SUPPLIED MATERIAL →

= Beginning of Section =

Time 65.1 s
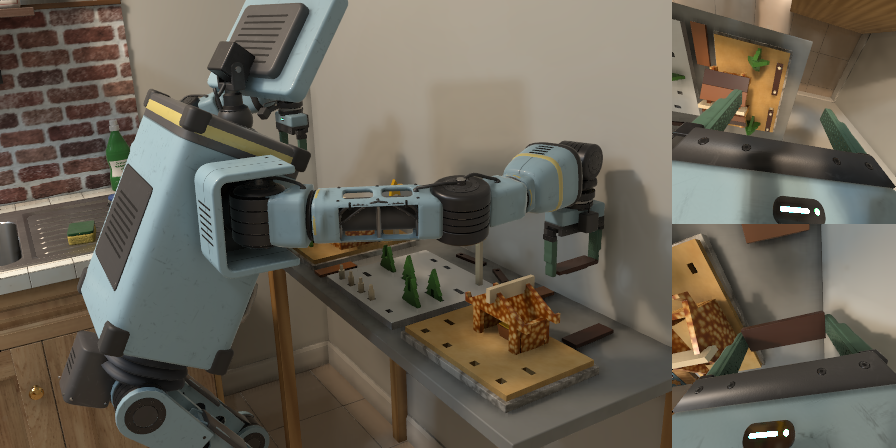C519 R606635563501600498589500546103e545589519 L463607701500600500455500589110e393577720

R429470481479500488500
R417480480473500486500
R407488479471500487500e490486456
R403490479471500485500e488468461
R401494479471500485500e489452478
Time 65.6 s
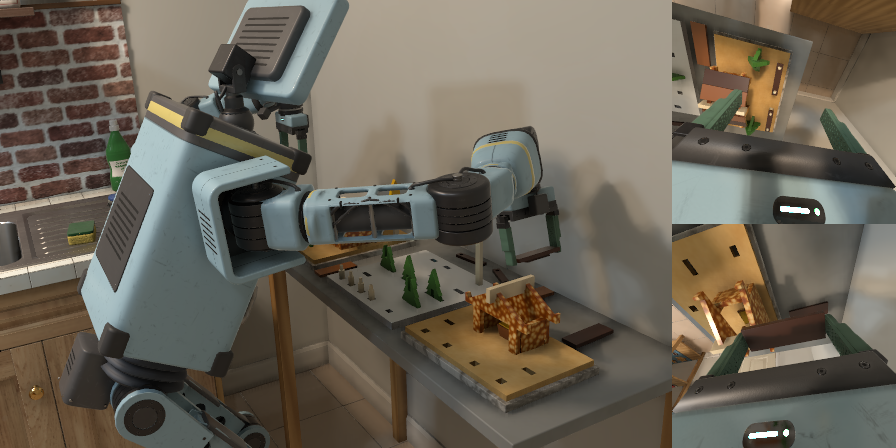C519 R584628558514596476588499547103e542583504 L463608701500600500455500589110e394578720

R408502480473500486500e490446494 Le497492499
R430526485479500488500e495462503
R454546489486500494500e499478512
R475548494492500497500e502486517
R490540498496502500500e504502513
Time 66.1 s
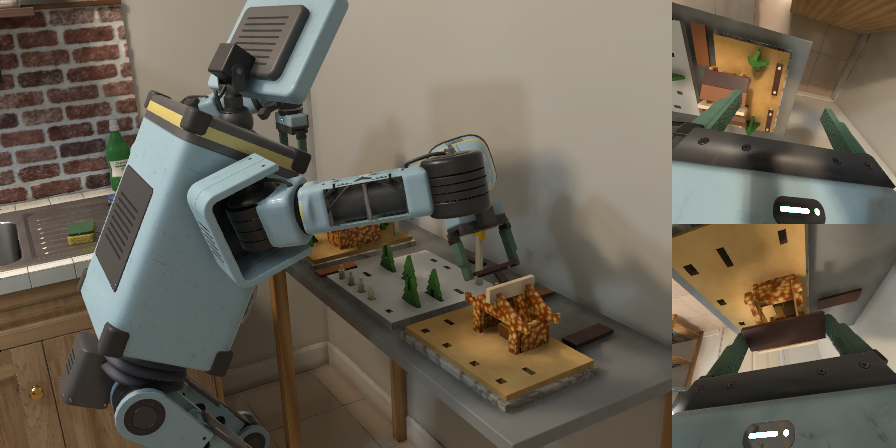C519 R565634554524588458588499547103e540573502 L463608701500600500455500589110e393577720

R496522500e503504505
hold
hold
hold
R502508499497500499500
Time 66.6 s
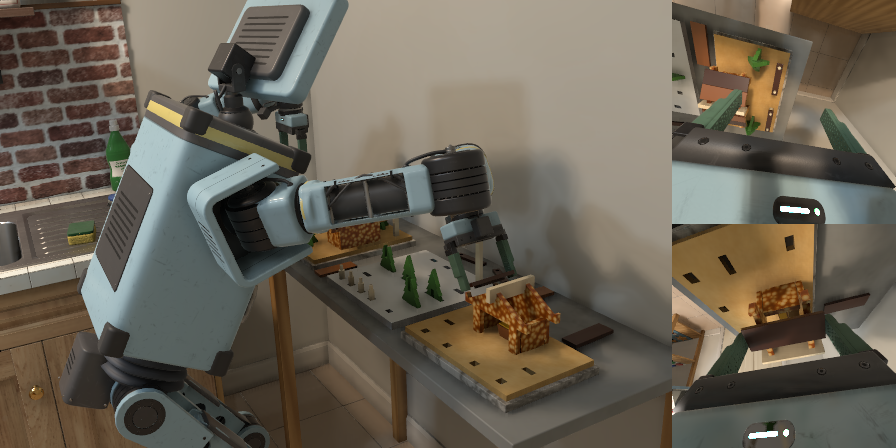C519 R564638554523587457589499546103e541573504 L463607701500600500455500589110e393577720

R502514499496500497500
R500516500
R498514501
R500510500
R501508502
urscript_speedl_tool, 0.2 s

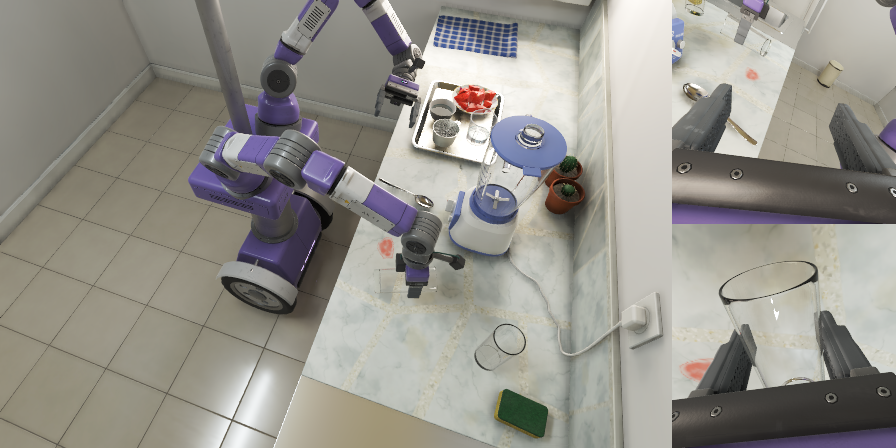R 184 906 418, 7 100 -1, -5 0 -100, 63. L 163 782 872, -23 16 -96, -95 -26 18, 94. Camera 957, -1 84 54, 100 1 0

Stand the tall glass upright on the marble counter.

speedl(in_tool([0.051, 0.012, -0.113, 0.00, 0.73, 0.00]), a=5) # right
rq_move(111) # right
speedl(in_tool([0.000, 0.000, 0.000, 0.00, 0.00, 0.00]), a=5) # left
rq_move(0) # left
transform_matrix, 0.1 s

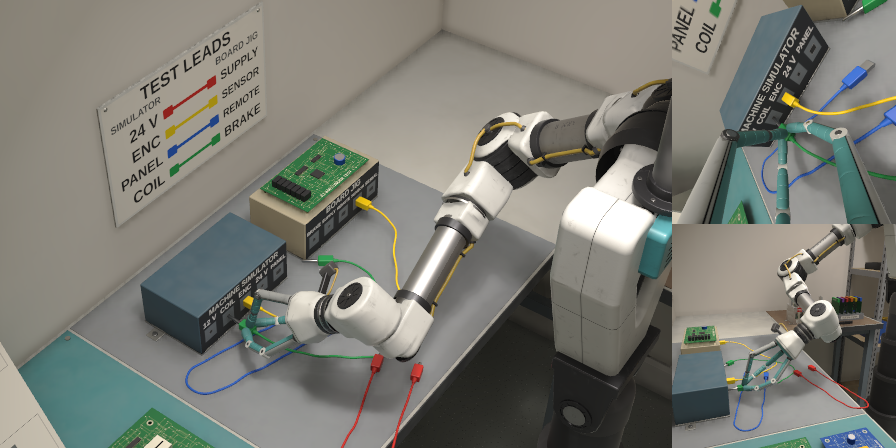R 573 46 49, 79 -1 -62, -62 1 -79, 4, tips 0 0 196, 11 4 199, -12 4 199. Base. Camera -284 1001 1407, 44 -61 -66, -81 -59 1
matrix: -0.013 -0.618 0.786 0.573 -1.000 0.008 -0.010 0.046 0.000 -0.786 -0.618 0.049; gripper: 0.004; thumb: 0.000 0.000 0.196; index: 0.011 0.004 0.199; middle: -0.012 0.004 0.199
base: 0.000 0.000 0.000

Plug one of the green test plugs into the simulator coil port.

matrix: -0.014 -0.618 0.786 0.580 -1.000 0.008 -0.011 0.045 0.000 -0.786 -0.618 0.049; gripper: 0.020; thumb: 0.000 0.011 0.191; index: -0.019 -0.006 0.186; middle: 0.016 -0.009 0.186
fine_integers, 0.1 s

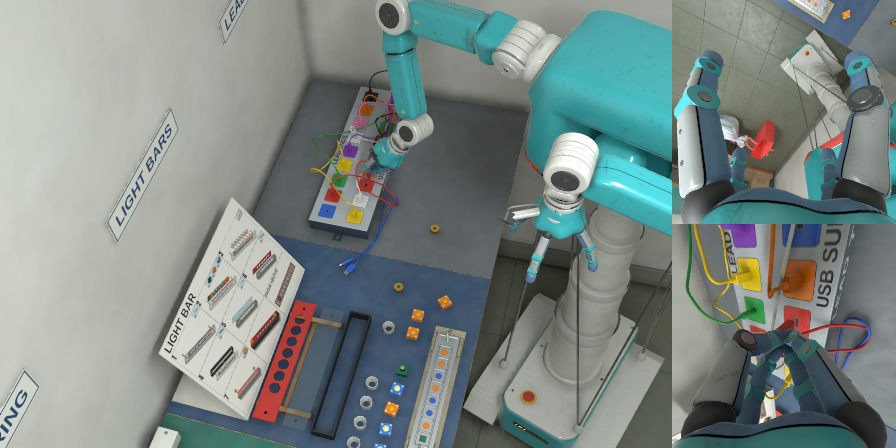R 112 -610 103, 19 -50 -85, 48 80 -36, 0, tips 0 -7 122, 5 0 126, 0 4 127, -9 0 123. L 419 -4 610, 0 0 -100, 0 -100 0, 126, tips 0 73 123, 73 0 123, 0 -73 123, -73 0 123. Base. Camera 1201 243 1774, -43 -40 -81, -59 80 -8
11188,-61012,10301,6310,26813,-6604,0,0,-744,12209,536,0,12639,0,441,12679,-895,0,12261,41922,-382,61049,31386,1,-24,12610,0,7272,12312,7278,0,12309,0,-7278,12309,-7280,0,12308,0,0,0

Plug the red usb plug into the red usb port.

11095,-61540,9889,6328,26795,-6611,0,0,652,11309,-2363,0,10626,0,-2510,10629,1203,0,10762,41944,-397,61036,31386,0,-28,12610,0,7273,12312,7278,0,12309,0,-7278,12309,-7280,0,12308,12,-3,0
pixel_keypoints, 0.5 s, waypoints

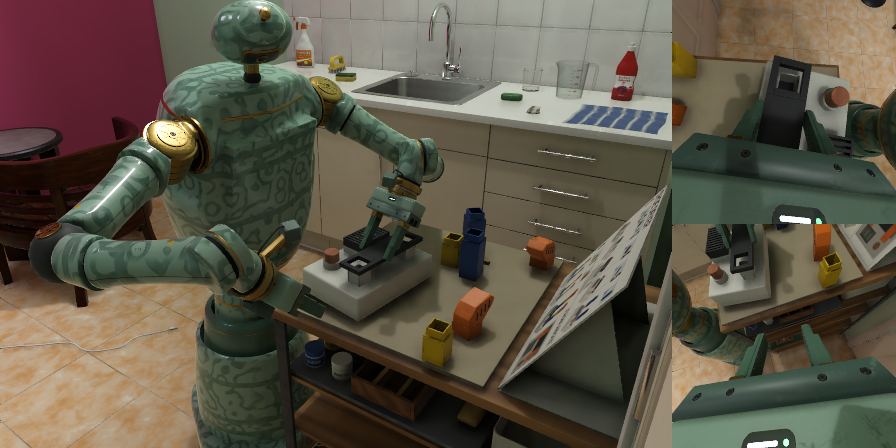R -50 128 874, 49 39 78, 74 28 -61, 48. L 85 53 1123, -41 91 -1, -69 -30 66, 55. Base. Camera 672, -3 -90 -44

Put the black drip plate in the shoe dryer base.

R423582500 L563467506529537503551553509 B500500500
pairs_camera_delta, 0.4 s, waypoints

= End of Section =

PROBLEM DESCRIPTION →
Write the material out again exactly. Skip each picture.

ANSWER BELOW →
Time 65.1 s
C519 R606635563501600498589500546103e545589519 L463607701500600500455500589110e393577720

R429470481479500488500
R417480480473500486500
R407488479471500487500e490486456
R403490479471500485500e488468461
R401494479471500485500e489452478
Time 65.6 s
C519 R584628558514596476588499547103e542583504 L463608701500600500455500589110e394578720

R408502480473500486500e490446494 Le497492499
R430526485479500488500e495462503
R454546489486500494500e499478512
R475548494492500497500e502486517
R490540498496502500500e504502513
Time 66.1 s
C519 R565634554524588458588499547103e540573502 L463608701500600500455500589110e393577720

R496522500e503504505
hold
hold
hold
R502508499497500499500
Time 66.6 s
C519 R564638554523587457589499546103e541573504 L463607701500600500455500589110e393577720

R502514499496500497500
R500516500
R498514501
R500510500
R501508502
urscript_speedl_tool, 0.2 s

R 184 906 418, 7 100 -1, -5 0 -100, 63. L 163 782 872, -23 16 -96, -95 -26 18, 94. Camera 957, -1 84 54, 100 1 0

Stand the tall glass upright on the marble counter.

speedl(in_tool([0.051, 0.012, -0.113, 0.00, 0.73, 0.00]), a=5) # right
rq_move(111) # right
speedl(in_tool([0.000, 0.000, 0.000, 0.00, 0.00, 0.00]), a=5) # left
rq_move(0) # left
transform_matrix, 0.1 s

R 573 46 49, 79 -1 -62, -62 1 -79, 4, tips 0 0 196, 11 4 199, -12 4 199. Base. Camera -284 1001 1407, 44 -61 -66, -81 -59 1
matrix: -0.013 -0.618 0.786 0.573 -1.000 0.008 -0.010 0.046 0.000 -0.786 -0.618 0.049; gripper: 0.004; thumb: 0.000 0.000 0.196; index: 0.011 0.004 0.199; middle: -0.012 0.004 0.199
base: 0.000 0.000 0.000

Plug one of the green test plugs into the simulator coil port.

matrix: -0.014 -0.618 0.786 0.580 -1.000 0.008 -0.011 0.045 0.000 -0.786 -0.618 0.049; gripper: 0.020; thumb: 0.000 0.011 0.191; index: -0.019 -0.006 0.186; middle: 0.016 -0.009 0.186
fine_integers, 0.1 s

R 112 -610 103, 19 -50 -85, 48 80 -36, 0, tips 0 -7 122, 5 0 126, 0 4 127, -9 0 123. L 419 -4 610, 0 0 -100, 0 -100 0, 126, tips 0 73 123, 73 0 123, 0 -73 123, -73 0 123. Base. Camera 1201 243 1774, -43 -40 -81, -59 80 -8
11188,-61012,10301,6310,26813,-6604,0,0,-744,12209,536,0,12639,0,441,12679,-895,0,12261,41922,-382,61049,31386,1,-24,12610,0,7272,12312,7278,0,12309,0,-7278,12309,-7280,0,12308,0,0,0

Plug the red usb plug into the red usb port.

11095,-61540,9889,6328,26795,-6611,0,0,652,11309,-2363,0,10626,0,-2510,10629,1203,0,10762,41944,-397,61036,31386,0,-28,12610,0,7273,12312,7278,0,12309,0,-7278,12309,-7280,0,12308,12,-3,0
pixel_keypoints, 0.5 s, waypoints

R -50 128 874, 49 39 78, 74 28 -61, 48. L 85 53 1123, -41 91 -1, -69 -30 66, 55. Base. Camera 672, -3 -90 -44

Put the black drip plate in the shoe dryer base.

R423582500 L563467506529537503551553509 B500500500
pairs_camera_delta, 0.4 s, waypoints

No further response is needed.